Miguel Núñez

Personal information
- Full name: Miguel Núñez Borreguero
- Date of birth: 4 June 1987 (age 39)
- Place of birth: Siruela, Spain
- Height: 1.79 m (5 ft 10 in)
- Positions: Defender; midfielder;

Team information
- Current team: Extremadura 1924
- Number: 14

Youth career
- Flecha Negra
- 2004–2007: Valencia

Senior career*
- Years: Team / Apps / (Gls)
- 2007–2010: Albacete B / 55 / (5)
- 2007–2008: → Villanovense (loan) / 27 / (1)
- 2010–2016: Albacete / 195 / (5)
- 2016–2017: Ponferradina / 22 / (0)
- 2017–2018: Mallorca / 4 / (0)
- 2018–2020: Ibiza / 58 / (3)
- 2020–2021: Badalona / 11 / (0)
- 2021–2022: Badajoz / 41 / (2)
- 2022–2023: Eldense / 34 / (0)
- 2023–2024: Badajoz / 24 / (1)
- 2024–: Extremadura 1924 / 49 / (1)

= Miguel Núñez (footballer) =

Spanish association football player

Miguel Núñez Borreguero (born 4 June 1987) is a Spanish footballer who plays for Extremadura 1924. Mainly a defensive midfielder, he can also play as a central defender or a left-back.

==Club career==
Núñez was born in Siruela, Province of Badajoz. He spent the better part of his first nine seasons as a senior with Albacete Balompié, also representing their reserves and CF Villanovense (on loan) in the Tercera División.

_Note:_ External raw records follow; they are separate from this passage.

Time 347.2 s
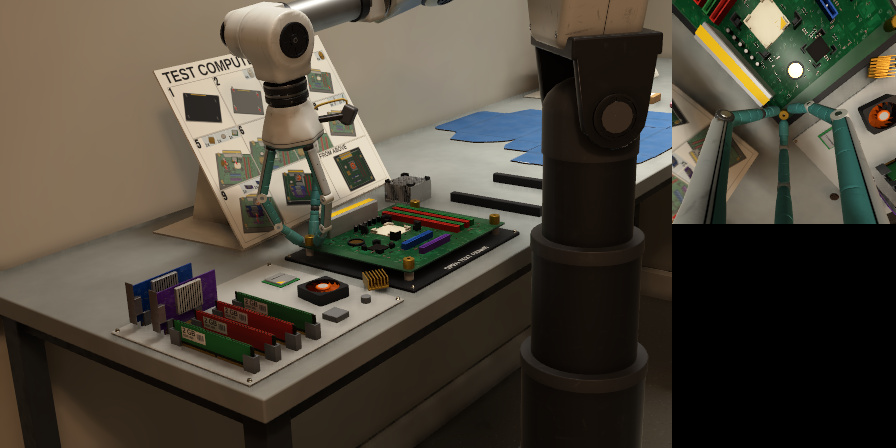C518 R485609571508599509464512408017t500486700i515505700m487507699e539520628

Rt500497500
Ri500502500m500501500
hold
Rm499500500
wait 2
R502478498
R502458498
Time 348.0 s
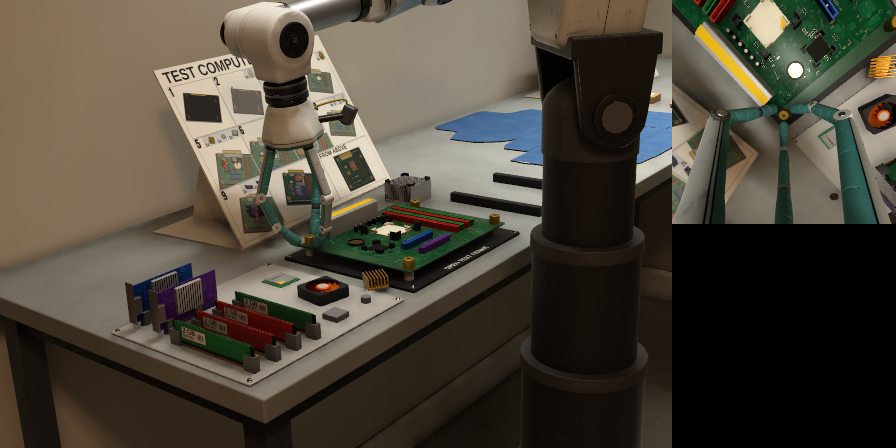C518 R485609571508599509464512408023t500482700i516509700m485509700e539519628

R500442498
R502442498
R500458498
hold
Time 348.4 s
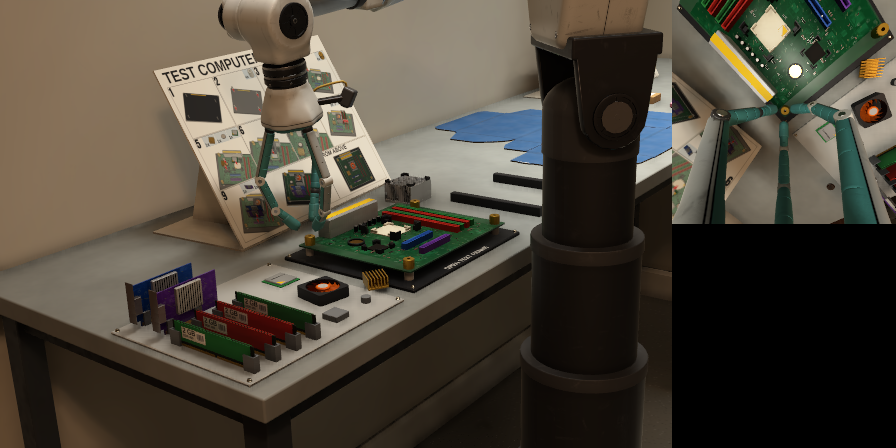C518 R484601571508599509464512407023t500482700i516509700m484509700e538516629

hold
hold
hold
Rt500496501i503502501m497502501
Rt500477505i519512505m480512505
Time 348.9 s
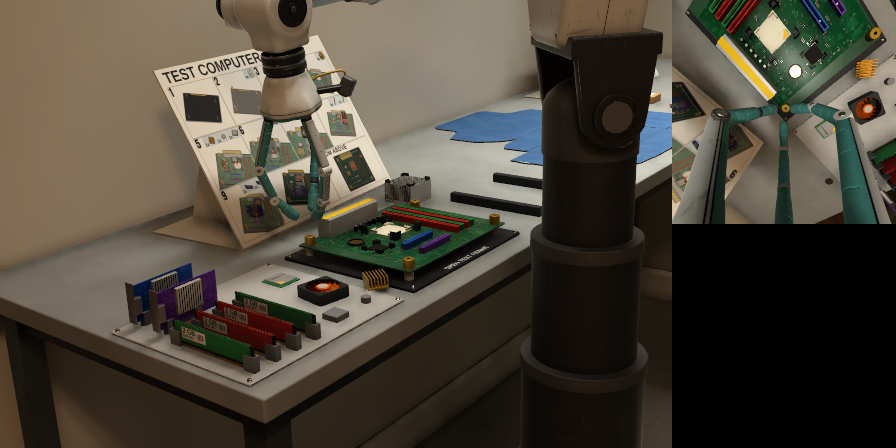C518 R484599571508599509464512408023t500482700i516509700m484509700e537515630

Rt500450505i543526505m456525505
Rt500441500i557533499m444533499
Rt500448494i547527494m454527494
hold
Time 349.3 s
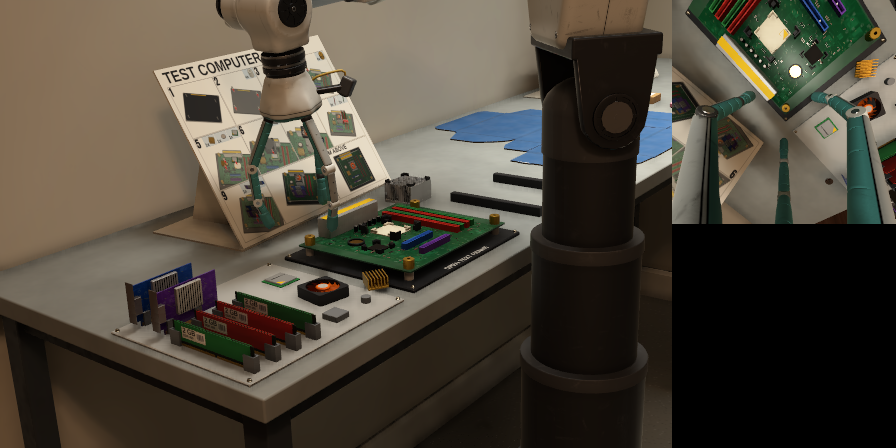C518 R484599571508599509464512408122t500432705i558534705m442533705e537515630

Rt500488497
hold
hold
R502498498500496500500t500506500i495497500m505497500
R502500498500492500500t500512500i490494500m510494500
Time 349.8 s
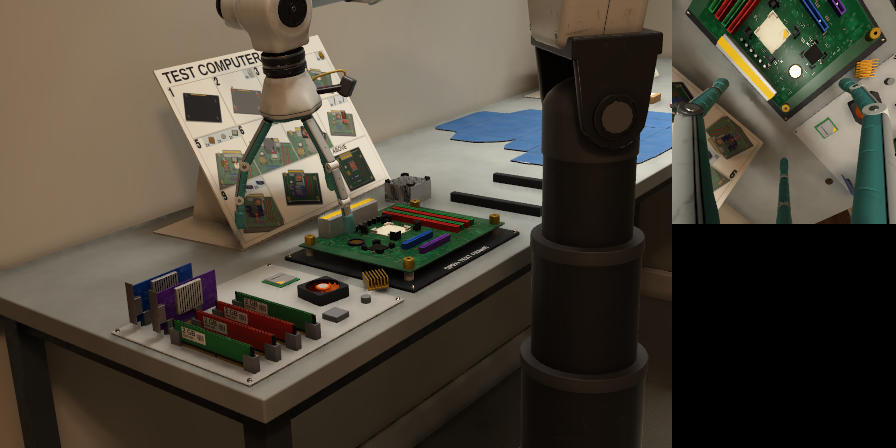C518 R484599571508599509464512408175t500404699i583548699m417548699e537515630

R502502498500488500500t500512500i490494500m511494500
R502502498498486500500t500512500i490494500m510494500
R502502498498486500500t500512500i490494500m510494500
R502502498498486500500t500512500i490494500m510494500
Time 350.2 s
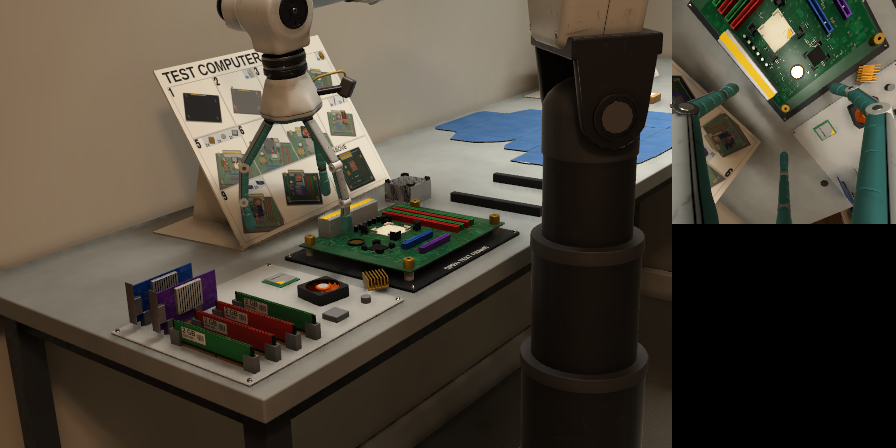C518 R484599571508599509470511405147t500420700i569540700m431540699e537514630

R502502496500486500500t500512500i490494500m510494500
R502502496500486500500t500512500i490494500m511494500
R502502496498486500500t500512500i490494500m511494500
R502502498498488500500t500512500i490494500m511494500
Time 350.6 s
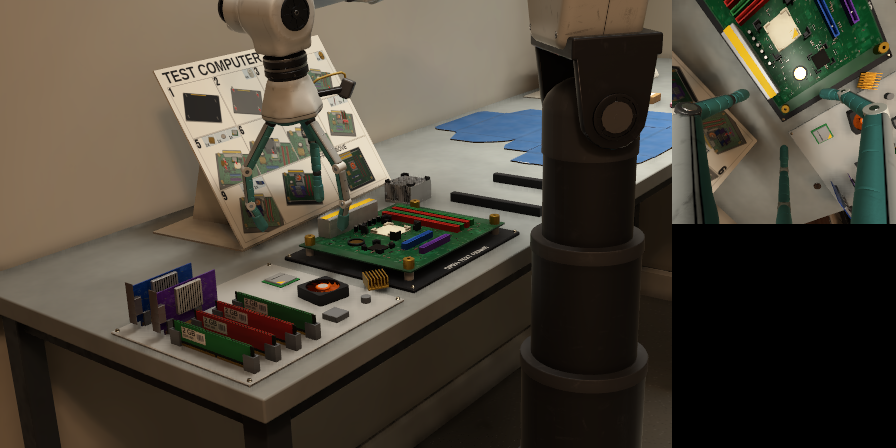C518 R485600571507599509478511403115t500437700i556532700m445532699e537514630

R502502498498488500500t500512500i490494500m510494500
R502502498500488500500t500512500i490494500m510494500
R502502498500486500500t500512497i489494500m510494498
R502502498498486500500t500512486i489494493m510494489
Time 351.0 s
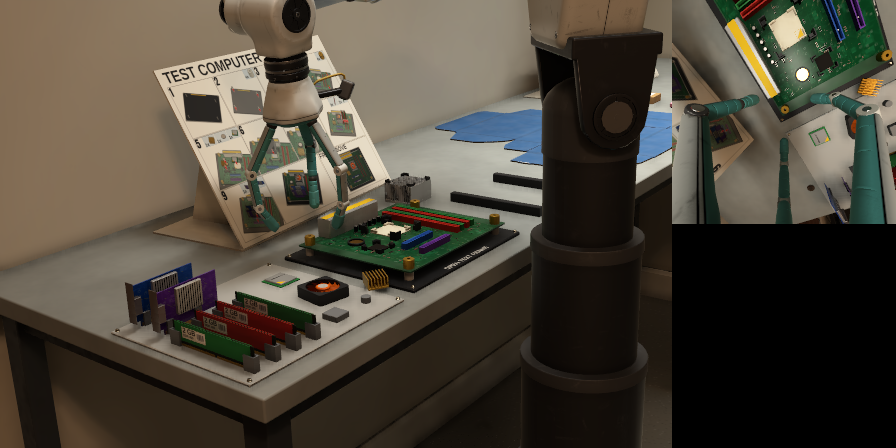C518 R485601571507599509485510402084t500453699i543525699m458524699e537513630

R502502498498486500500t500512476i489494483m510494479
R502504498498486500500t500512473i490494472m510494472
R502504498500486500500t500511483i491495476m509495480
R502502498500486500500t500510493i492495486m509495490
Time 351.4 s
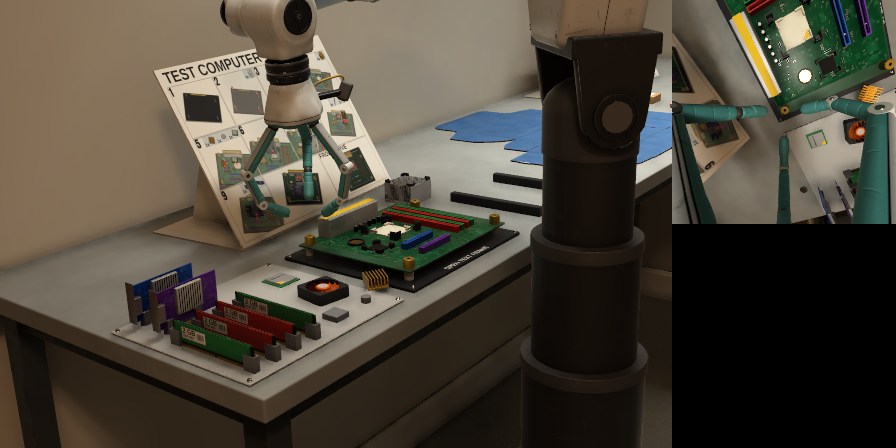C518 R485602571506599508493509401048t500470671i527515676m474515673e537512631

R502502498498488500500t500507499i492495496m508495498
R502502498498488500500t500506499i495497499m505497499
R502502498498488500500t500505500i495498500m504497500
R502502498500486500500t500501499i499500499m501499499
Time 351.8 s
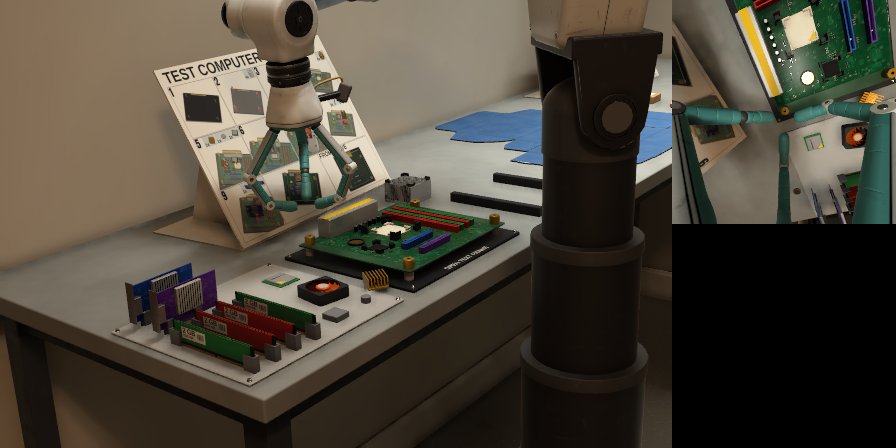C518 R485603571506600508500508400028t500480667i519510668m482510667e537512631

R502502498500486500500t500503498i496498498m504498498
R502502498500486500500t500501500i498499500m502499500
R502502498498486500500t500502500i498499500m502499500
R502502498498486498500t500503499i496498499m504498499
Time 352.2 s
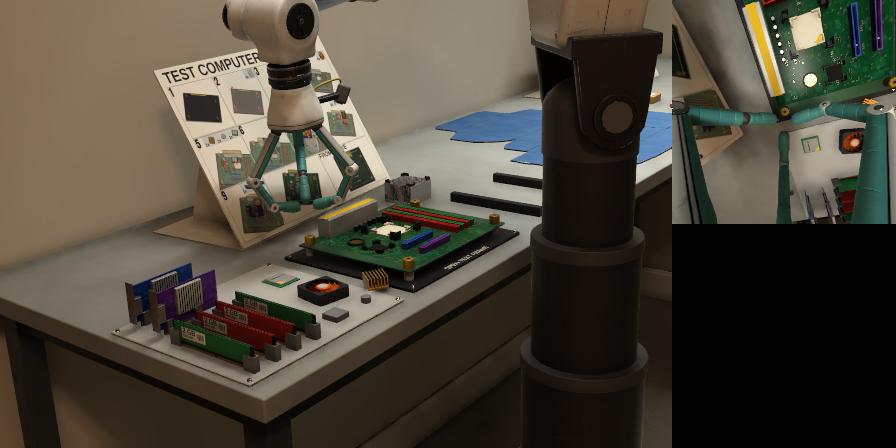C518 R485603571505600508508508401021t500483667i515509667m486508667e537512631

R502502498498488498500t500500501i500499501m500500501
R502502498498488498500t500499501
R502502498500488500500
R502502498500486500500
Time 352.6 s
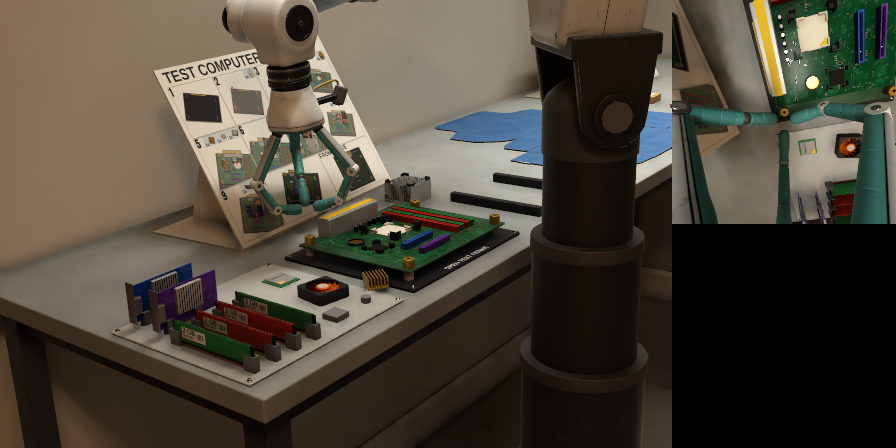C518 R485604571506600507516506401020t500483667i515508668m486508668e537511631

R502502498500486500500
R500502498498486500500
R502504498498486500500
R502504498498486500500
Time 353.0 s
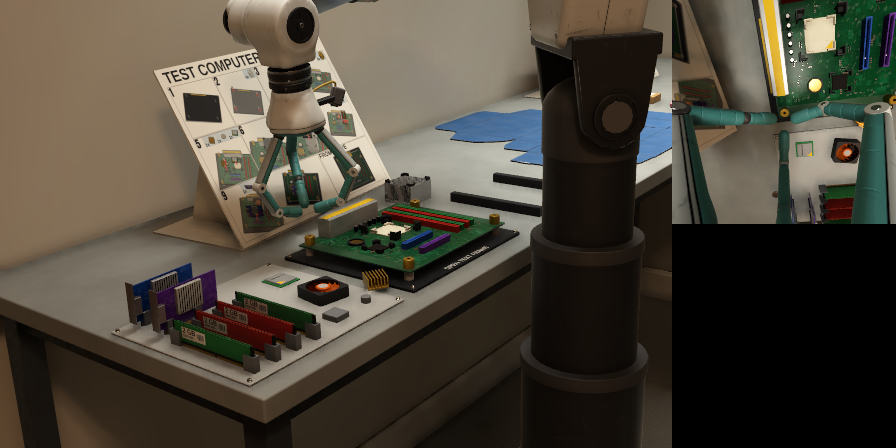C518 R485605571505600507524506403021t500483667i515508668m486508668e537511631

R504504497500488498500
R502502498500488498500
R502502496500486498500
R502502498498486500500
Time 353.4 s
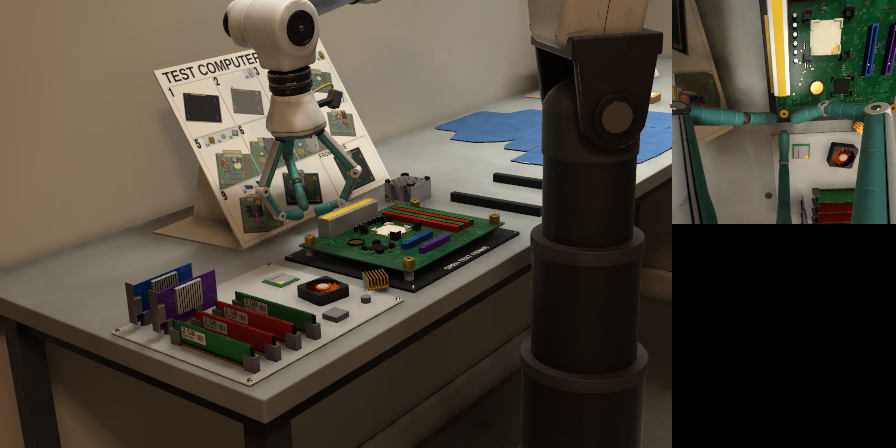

Núñez made his Segunda División debut with the first team on 30 January 2010, coming on as a 70th-minute substitute in a 2–2 home draw against Rayo Vallecano and scoring the game's last goal. He was relegated twice with the club from that tier, making 212 competitive appearances during his spell.

After leaving the Estadio Carlos Belmonte, Núñez continued to play in the third division, with SD Ponferradina, RCD Mallorca, UD Ibiza, CF Badalona, CD Badajoz and CD Eldense. On 24 August 2023, after helping the latter side in their second-tier promotion, the 36-year-old terminated his contract and returned to Badajoz, now in the Segunda Federación.